Zamiast sufitu szpitala, który spodziewał się zobaczyć, wpatrywał się w błękitne niebo. Szybko podniósł się do pozycji siedzącej

 

- Na reszcie się obudziłeś! - Usłyszał głos za plecami.

 

Artur natychmiast się odwrócił. To co zobaczył, ponownie go zaskoczyło.

 

Stał za nim mężczyzna odziany w czarny płaszcz, sięgający aż do ziemi. Miał na sobie zdobiony złotem napierśnik, a przy psie wisiał mu sporej wielkości miecz, z rękojeścią wysadzaną drogimi kamieniami.

 

- Kim jesteś? - Zapytał Artur.

 

- Jestem Ragon, Jestem bogiem tego świata. - Powiedział z pełną powagą.

 

Artur siłą powstrzymał się, by nie wybuchnąć śmiechem.

 

- Dobra, świrze. A tak na serio?

 

Na twarzy mężczyzny pojawił się kpiący uśmiech.

 

Nagle Artur poczuł, jakby ktoś zrzucił mu na plecy olbrzymi ciężar. Natychmiast rozpłaszczył się na ziemi

 

- I co, teraz mi wierzysz?

 

- Tak, tak. Wierze! - Artur z trudem oddychał.

 

Kiedy ciężko znikł z jego pleców, zaczął ciężko oddychać.

 

- Chciałeś mnie zabić!?

 

- Żyjesz tylko dzięki mnie. Okaż troch wdzięczności, nędzny śmiertelniku.

 

Artur natychmiast przypomniał sobie wszystko. Natychmiast zaczął oglądać swoje ciało.

 

Nie miał żadnych widocznych ran,. Zauważył natomiast, że jego ubranie zniknęło. Zamiast szkolnego mundurka, który miał w chwili wypadku, miał teraz na sobie lekką skurzaną zbroje i skurzane spodnie.
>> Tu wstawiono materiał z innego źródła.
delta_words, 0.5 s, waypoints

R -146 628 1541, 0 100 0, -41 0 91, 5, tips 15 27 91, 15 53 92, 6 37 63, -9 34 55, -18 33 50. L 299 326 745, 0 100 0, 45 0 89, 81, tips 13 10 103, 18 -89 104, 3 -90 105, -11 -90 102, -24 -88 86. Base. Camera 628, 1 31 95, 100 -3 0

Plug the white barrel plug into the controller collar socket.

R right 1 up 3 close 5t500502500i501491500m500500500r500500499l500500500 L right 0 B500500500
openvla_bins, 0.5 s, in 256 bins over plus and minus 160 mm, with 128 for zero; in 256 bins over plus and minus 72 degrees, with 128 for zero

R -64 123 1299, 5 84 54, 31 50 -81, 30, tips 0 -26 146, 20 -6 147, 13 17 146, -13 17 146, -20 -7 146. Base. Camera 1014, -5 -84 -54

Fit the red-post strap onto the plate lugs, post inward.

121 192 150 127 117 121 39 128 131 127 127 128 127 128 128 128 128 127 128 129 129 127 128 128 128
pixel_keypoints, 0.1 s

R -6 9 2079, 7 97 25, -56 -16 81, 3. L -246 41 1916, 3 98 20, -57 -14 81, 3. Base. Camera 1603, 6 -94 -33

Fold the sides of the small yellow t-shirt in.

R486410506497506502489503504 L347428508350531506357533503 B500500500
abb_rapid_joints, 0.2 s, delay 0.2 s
Do pasa miał przypięty mały sztylet.

 

- Co zdziwiony? - Samozwańczy bóg uśmiechał się kpiąco. - Nie mogłem już znieść widoku tych zakrwawionych szmat.

 

- Co się właściwie stało?

 

- Już nie pamiętasz? Umierając, zgodziłeś się sprzedać mi swoją duszę. Dla tego przeniosłem cię do tego świata.

 

-Tego świata?

 

- Tak. To już nie jest ten sam nudny świat, w który dotąd żyłeś.

 

Artur pod wpływem szoku usiadł na ziemi.

 

- O co chodzi? Przecież mówiłeś że chcesz żyć. To, jaki to świat nie ma chyba żadnego znaczenia? - Roześmiał się.

 

- A żebyś wiedział że ma - W głosie Artura dało się wyczuć gniew.

 

- A co mnie to obchodzi? - Spytał z kpiącym uśmiechem - Posłuchaj uważnie. Uratowałem cię tylko dla własne rozrywki. Nudzę się, więc potrzebuje małej małpki, która będzie mnie zabawiać. Padło na ciebie, czy ci się to podoba czy nie.

 

-... - Artur nie dostał nawet szansy na odpowiedz.

 

- Abyś tak szybko nie zginał, wyjaśnię ci kilka rzeczy. Ten świat generalnie różni się od twojego. Po pierwsze, istnieje tutaj pojęcie Statusu. Informuje cię o twoich statystykach. Po drugie, dużo łatwiej tutaj zginąć, więc uważaj, bo nie chce mi się szukać nowej zabawki.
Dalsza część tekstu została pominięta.